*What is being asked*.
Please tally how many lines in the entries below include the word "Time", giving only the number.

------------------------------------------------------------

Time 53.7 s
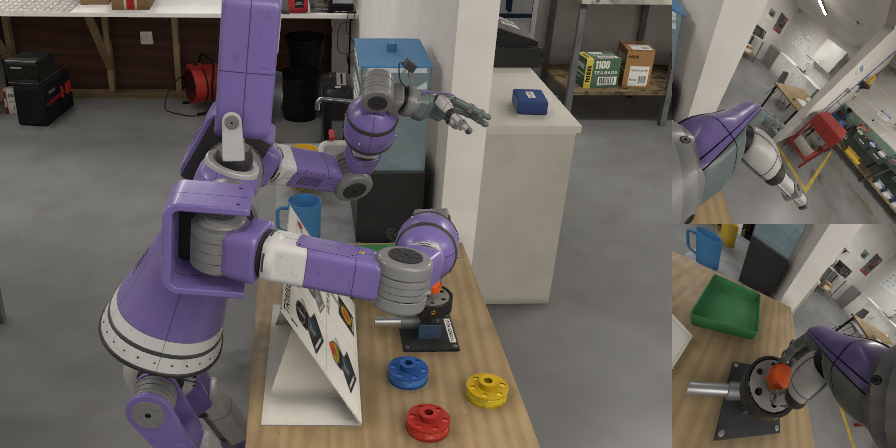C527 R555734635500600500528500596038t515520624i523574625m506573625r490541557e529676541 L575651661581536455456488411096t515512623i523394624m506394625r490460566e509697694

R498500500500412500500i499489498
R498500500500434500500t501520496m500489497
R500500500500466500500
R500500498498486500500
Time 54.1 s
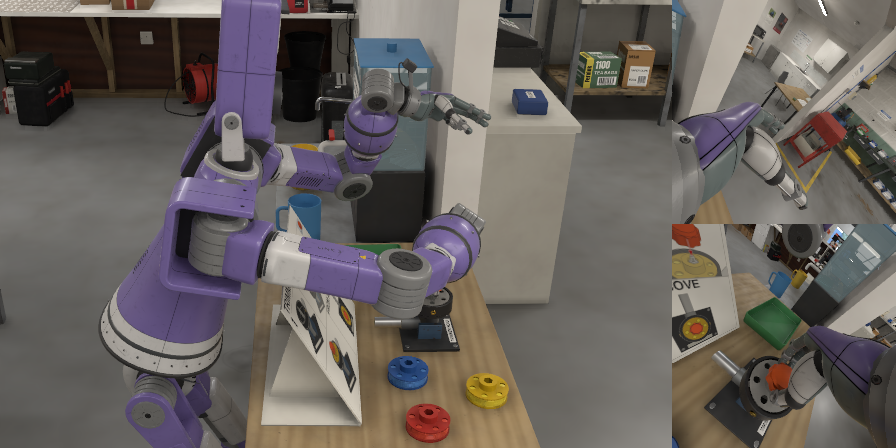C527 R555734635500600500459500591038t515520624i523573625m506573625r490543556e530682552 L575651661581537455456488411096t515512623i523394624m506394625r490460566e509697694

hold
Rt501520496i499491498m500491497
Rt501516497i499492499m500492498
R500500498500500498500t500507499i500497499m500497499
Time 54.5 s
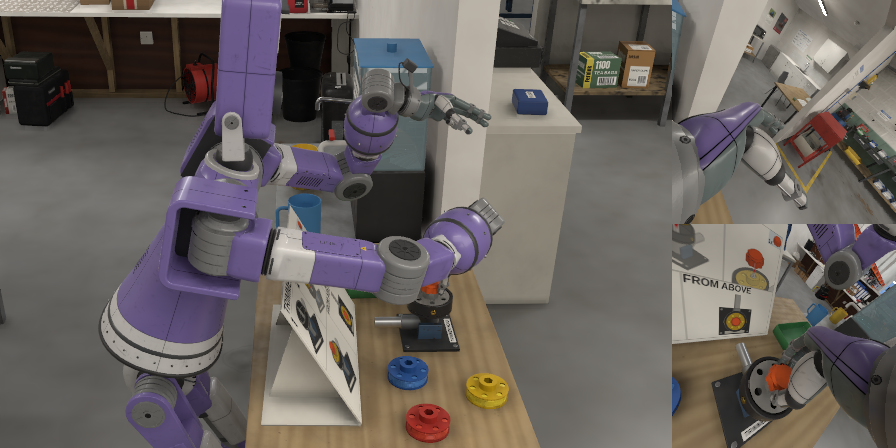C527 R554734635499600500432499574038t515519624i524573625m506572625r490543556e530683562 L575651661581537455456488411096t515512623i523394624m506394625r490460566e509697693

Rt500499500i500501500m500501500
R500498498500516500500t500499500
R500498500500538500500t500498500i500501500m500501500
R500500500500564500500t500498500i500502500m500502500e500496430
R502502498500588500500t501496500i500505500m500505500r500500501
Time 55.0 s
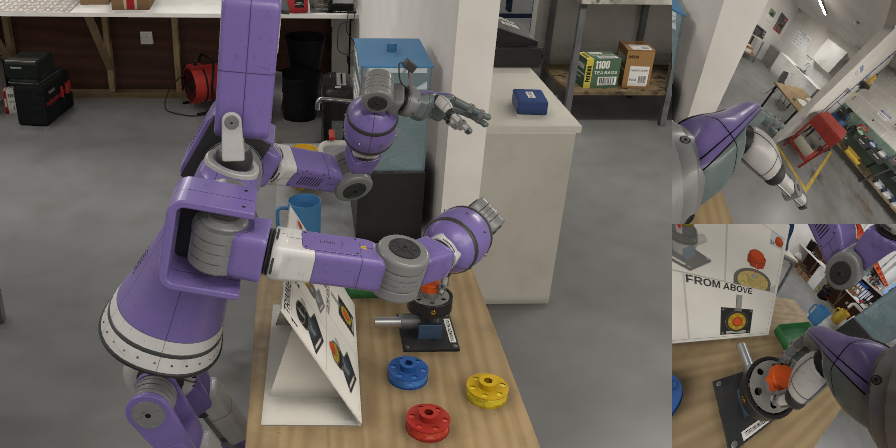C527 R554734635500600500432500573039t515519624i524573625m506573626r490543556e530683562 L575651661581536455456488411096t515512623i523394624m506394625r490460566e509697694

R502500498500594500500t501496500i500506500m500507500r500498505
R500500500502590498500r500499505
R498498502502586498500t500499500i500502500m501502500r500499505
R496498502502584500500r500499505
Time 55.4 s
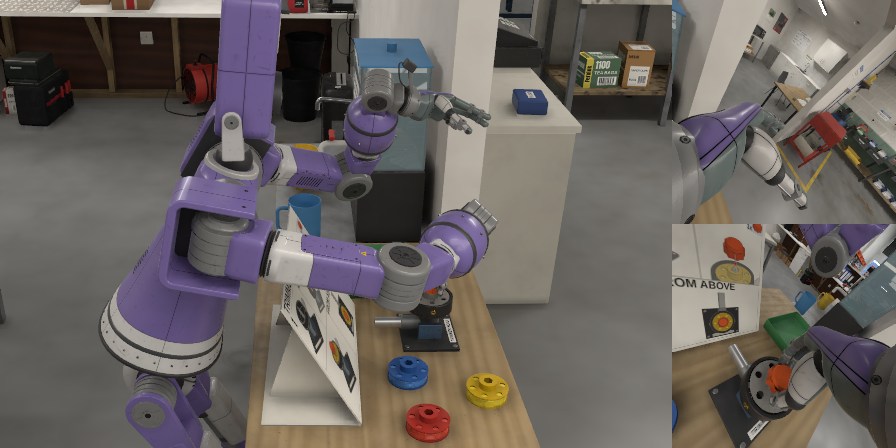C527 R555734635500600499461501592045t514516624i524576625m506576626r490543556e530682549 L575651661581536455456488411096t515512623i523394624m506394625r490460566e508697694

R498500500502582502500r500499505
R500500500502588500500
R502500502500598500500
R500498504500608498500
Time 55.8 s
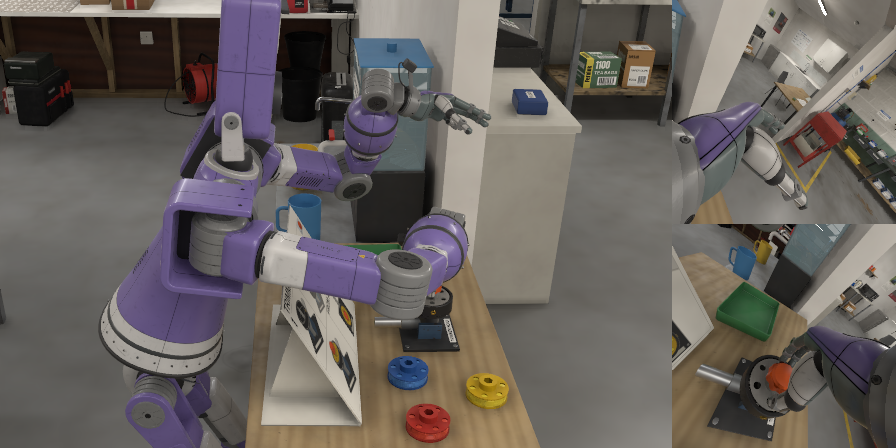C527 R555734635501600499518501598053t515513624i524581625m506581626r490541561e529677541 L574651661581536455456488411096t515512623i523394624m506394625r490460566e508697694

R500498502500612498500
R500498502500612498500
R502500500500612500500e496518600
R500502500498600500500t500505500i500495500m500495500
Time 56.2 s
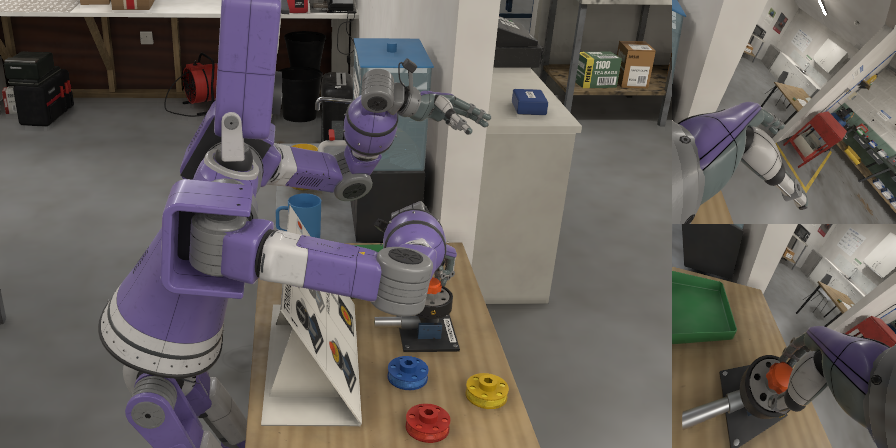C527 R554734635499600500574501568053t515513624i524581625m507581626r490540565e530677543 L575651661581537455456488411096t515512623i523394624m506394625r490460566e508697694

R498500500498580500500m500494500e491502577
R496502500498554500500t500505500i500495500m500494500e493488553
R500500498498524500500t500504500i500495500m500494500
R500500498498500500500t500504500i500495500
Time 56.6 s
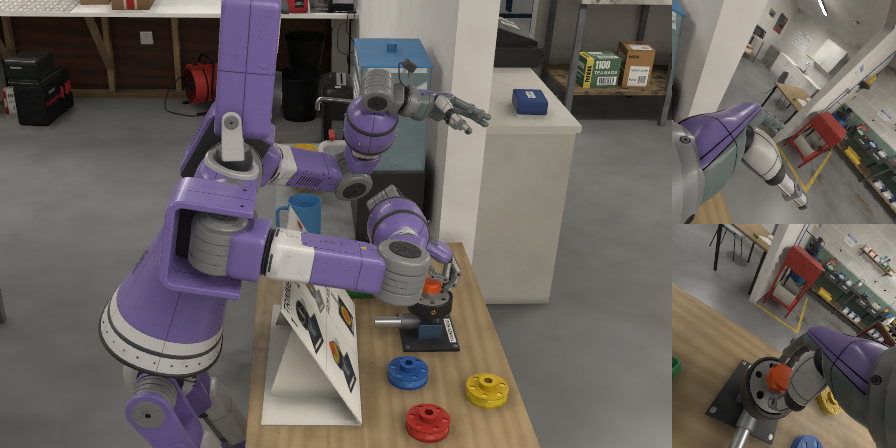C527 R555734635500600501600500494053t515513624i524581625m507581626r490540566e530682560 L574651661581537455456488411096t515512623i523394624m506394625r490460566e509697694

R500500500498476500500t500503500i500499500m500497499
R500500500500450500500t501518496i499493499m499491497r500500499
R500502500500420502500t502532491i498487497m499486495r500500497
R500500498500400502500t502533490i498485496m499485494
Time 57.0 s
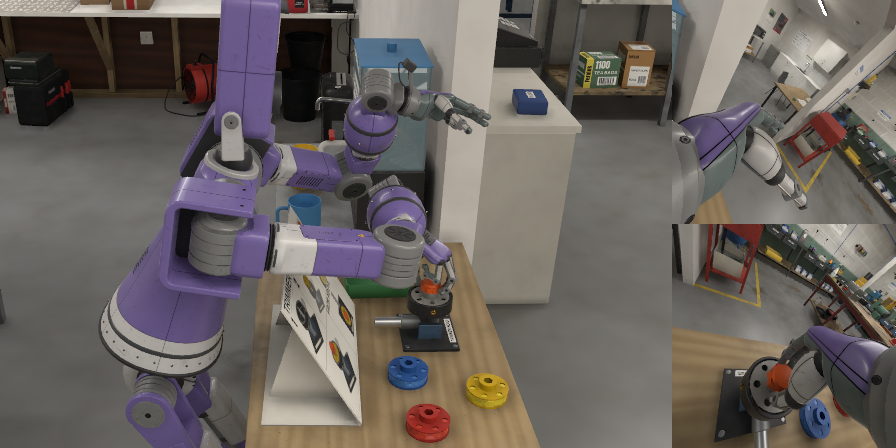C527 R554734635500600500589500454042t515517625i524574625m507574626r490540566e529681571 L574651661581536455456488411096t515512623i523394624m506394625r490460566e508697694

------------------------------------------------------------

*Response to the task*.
9